The voltage pulse isn’t on the power cables, it is on the cat5 data cables that comprise our LAN, and connect the phone points and the heating thermostats to the control unit. Weird sounding I know, and not where I first looked for an explanation, but the only thoinh that makes sense. Over the previous few years storms have killed the TV twice and the HDMI port on 2 RPi, a thermostat, multiple landline handsets, and 2 routers. Never any sign on sockets or power supplies. The emonPi came though those events, and it had seemed that since we had cut off the BT phone/ADSL line things were stable. So took the BT line, copper lines over head for 3 miles between house and cabinet, as the source of the problem. Well it has no earth, so for any pulse on that wire the shortest route to earth was through our internet connected devices.

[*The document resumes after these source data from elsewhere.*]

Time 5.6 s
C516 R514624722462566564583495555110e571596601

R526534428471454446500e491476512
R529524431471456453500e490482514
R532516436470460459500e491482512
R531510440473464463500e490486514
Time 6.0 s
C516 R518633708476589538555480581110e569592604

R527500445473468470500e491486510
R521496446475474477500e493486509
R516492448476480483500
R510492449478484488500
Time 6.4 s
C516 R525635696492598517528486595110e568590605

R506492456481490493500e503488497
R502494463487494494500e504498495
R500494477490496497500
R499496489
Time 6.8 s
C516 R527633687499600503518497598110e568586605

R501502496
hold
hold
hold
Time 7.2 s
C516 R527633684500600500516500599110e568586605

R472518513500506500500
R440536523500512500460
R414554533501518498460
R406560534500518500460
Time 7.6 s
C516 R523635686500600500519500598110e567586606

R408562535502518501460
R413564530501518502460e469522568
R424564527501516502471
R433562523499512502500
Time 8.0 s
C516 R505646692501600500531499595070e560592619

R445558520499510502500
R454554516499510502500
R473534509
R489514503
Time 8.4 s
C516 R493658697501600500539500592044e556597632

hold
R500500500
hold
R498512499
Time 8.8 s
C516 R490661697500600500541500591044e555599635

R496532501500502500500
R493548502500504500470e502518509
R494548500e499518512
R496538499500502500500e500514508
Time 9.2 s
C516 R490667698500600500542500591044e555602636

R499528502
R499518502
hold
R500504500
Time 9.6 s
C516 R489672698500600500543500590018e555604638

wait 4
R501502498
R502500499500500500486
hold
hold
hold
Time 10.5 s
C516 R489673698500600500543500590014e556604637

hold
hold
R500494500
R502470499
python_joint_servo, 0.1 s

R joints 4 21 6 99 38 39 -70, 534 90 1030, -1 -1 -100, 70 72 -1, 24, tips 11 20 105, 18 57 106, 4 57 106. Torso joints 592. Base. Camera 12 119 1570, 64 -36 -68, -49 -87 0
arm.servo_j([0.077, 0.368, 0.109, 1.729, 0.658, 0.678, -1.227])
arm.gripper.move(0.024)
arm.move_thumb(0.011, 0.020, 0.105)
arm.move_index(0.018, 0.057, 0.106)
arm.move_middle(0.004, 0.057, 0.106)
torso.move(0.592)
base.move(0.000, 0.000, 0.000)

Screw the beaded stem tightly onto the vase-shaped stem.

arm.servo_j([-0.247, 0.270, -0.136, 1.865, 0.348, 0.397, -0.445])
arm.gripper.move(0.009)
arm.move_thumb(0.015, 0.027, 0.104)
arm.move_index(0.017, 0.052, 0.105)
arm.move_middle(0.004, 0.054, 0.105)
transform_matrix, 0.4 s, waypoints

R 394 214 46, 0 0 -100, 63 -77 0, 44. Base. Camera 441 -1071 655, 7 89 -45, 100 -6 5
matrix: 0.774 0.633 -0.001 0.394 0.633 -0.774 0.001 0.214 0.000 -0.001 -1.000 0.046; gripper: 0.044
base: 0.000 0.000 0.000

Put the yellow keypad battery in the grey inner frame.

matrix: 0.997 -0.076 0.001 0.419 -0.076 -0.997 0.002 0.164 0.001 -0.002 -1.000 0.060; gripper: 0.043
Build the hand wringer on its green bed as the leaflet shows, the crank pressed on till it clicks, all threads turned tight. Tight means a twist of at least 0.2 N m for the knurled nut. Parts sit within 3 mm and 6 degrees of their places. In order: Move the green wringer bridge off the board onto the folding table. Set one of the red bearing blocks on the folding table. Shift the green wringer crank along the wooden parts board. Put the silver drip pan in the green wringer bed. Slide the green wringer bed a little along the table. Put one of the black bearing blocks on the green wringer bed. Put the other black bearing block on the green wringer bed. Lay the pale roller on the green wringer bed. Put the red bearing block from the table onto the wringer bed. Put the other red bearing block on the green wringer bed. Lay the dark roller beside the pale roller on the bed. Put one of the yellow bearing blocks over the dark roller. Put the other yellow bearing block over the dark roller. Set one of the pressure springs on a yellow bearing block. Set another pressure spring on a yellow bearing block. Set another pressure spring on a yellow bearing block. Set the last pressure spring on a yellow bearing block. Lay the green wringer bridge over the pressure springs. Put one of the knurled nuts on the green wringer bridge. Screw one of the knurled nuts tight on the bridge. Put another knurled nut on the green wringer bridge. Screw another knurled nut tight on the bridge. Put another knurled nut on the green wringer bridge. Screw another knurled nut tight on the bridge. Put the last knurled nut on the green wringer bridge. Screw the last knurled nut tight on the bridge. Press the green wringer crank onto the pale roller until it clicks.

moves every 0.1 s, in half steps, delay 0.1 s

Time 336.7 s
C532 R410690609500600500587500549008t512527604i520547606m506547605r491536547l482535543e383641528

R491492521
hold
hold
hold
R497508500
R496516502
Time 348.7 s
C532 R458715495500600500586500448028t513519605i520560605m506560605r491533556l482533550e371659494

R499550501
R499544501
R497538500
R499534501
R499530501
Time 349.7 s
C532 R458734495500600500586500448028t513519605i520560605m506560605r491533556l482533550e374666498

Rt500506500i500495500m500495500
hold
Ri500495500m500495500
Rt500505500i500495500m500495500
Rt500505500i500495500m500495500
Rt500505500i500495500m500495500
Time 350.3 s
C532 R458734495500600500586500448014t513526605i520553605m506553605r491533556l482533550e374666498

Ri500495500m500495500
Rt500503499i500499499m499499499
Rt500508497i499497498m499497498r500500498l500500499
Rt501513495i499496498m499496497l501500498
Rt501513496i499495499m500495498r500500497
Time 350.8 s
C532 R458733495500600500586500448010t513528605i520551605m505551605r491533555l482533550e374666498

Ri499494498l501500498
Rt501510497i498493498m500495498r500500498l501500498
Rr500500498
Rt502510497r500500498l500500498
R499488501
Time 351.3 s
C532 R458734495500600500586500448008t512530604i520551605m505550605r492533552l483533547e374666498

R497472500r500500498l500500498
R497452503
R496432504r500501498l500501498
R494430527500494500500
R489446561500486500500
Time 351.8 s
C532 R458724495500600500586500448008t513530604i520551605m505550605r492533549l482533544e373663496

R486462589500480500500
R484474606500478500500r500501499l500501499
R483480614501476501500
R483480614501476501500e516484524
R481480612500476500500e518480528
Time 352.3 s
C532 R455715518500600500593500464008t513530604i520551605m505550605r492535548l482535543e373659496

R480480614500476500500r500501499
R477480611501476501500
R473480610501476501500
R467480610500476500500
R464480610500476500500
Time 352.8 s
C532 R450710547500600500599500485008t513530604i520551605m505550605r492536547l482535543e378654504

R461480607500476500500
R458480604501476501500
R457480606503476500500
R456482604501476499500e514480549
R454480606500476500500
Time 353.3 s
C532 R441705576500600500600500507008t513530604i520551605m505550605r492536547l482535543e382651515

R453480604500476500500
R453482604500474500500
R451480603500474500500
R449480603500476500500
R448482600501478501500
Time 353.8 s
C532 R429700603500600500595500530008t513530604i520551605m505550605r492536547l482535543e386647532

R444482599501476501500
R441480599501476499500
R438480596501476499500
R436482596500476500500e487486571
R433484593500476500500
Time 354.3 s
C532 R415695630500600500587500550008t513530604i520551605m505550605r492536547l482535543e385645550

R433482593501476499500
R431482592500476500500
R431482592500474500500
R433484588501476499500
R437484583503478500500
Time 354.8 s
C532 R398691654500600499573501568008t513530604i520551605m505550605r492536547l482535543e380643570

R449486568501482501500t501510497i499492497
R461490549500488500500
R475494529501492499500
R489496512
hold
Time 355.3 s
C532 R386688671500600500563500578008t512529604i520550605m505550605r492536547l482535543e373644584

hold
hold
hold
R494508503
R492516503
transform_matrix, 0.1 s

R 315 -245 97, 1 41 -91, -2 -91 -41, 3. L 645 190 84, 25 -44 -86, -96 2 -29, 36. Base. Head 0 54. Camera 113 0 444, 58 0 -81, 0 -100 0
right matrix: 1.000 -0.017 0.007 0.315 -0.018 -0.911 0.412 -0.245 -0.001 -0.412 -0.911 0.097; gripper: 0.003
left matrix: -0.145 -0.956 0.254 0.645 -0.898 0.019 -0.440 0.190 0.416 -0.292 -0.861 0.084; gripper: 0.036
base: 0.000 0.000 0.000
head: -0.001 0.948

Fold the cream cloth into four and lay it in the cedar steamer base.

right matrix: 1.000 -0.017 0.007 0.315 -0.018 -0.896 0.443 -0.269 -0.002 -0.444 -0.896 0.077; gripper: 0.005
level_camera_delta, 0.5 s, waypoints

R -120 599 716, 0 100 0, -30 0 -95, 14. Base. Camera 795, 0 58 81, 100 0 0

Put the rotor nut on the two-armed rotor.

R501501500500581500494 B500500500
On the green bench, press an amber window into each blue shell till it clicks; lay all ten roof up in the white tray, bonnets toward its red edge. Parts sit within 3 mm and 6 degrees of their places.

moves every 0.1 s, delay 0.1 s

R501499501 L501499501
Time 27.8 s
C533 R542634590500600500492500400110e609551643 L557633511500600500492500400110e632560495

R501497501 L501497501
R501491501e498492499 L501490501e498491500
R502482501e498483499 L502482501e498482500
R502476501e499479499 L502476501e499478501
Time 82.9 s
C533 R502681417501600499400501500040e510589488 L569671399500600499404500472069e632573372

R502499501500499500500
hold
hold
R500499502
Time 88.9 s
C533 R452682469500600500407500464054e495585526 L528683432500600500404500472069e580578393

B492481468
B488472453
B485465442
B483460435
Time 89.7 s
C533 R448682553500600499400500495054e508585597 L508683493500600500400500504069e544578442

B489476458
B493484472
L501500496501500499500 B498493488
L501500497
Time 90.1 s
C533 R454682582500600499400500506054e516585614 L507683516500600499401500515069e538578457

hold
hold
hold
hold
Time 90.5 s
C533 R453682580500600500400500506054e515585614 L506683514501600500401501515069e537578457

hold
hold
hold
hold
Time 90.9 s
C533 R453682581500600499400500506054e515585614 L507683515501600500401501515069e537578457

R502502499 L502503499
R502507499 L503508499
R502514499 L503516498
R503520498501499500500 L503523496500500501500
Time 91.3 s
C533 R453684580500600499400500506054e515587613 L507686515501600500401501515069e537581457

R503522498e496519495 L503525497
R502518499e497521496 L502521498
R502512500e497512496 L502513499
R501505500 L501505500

Then the Tuesday storm hit, no BT copper lines to blame. However our roof space is full of hundreds of meters of cat5 (house is an odd shape and we have plenty of LAN and phone ports in every room), and the lightening stike was really near. I think all that wire up there, pinned to the roof trusses, simply picked up the emp (hence the routers lost, I had already unplugged the TV from everything). I don’t see how to stop that. Quite how that got the emonPi measurement board and sensors in the way it did is not so obvious. It is located near our PV inverter and that did cut out too, so maybe something off that hit the emonPi?

The next sound of thunder I’m unpugging all devices from the network and all the phones espeically the VoIP SPA, I can’t do much for the thermostats.

Just to close this by reporting that having replaced the measurement board and 4 temp sensors I now have my emonPi functioning fully again. Thanks all for the help.